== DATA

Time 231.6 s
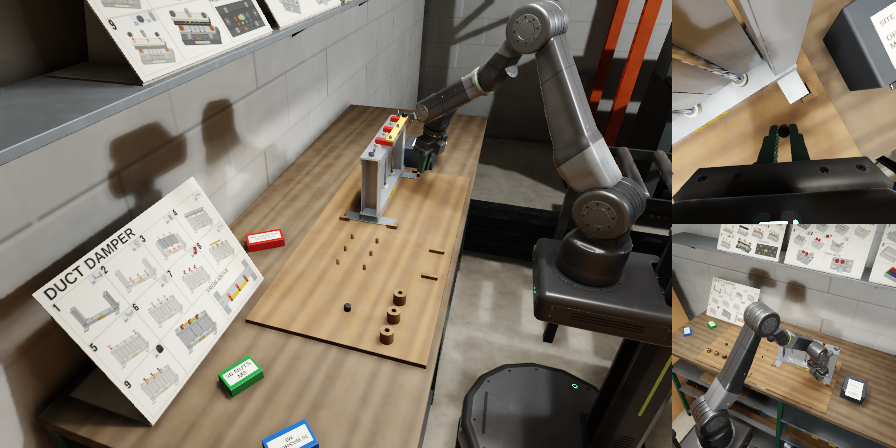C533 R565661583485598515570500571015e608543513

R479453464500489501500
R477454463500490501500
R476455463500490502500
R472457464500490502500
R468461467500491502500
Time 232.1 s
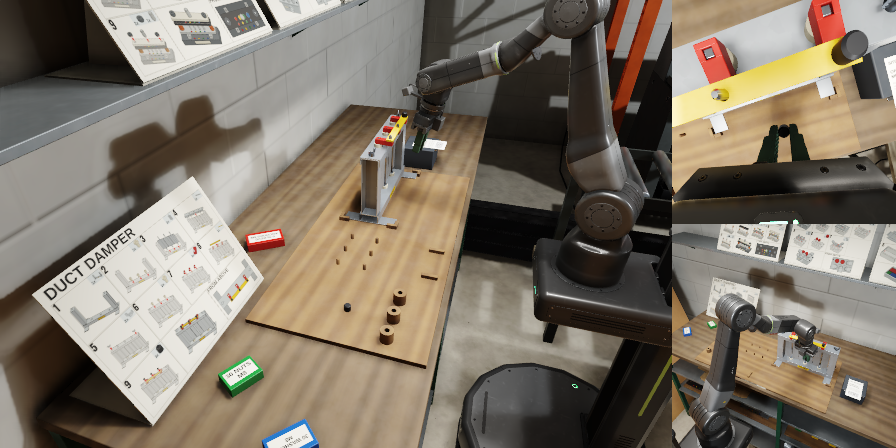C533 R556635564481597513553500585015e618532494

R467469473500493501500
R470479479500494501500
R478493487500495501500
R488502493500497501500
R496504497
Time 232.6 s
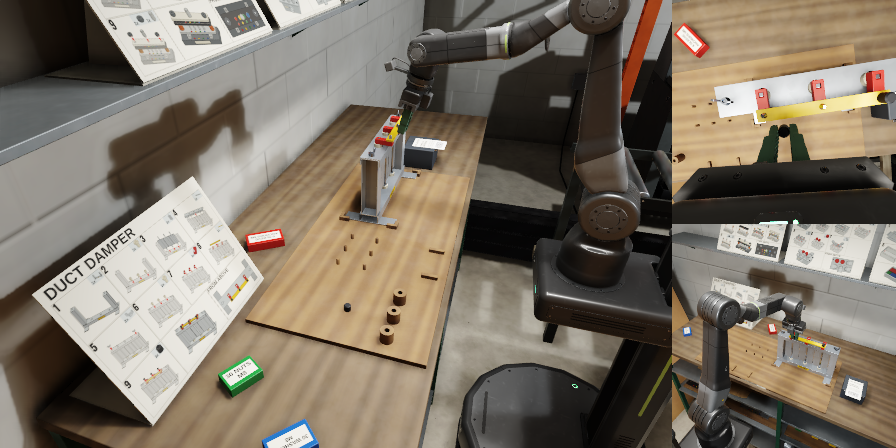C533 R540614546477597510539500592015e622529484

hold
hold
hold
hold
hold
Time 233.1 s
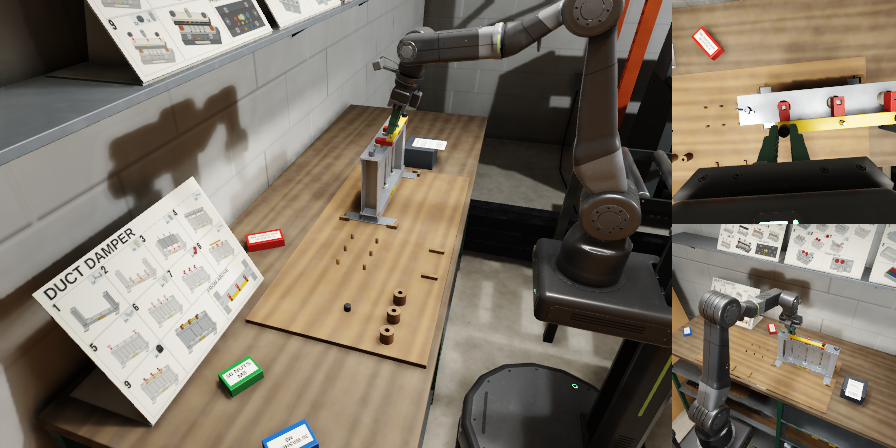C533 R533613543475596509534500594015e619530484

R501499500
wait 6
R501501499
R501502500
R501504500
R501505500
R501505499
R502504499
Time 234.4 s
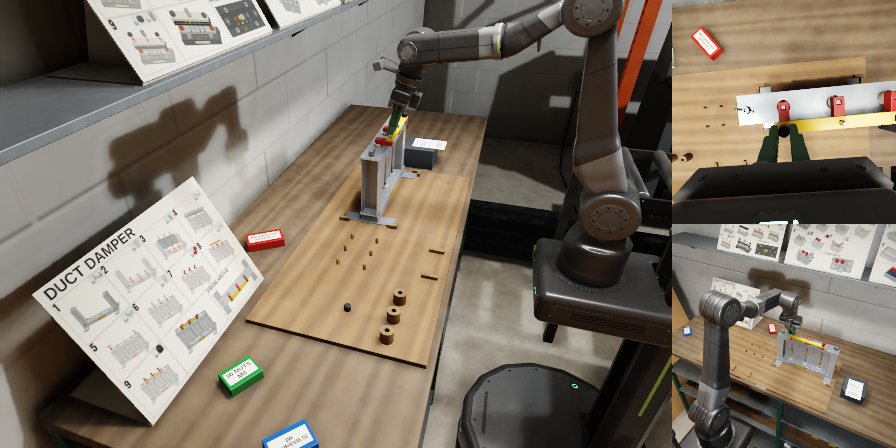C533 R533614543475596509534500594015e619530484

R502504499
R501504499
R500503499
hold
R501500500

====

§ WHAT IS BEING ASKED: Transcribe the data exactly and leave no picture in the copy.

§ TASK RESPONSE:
Time 231.6 s
C533 R565661583485598515570500571015e608543513

R479453464500489501500
R477454463500490501500
R476455463500490502500
R472457464500490502500
R468461467500491502500
Time 232.1 s
C533 R556635564481597513553500585015e618532494

R467469473500493501500
R470479479500494501500
R478493487500495501500
R488502493500497501500
R496504497
Time 232.6 s
C533 R540614546477597510539500592015e622529484

hold
hold
hold
hold
hold
Time 233.1 s
C533 R533613543475596509534500594015e619530484

R501499500
wait 6
R501501499
R501502500
R501504500
R501505500
R501505499
R502504499
Time 234.4 s
C533 R533614543475596509534500594015e619530484

R502504499
R501504499
R500503499
hold
R501500500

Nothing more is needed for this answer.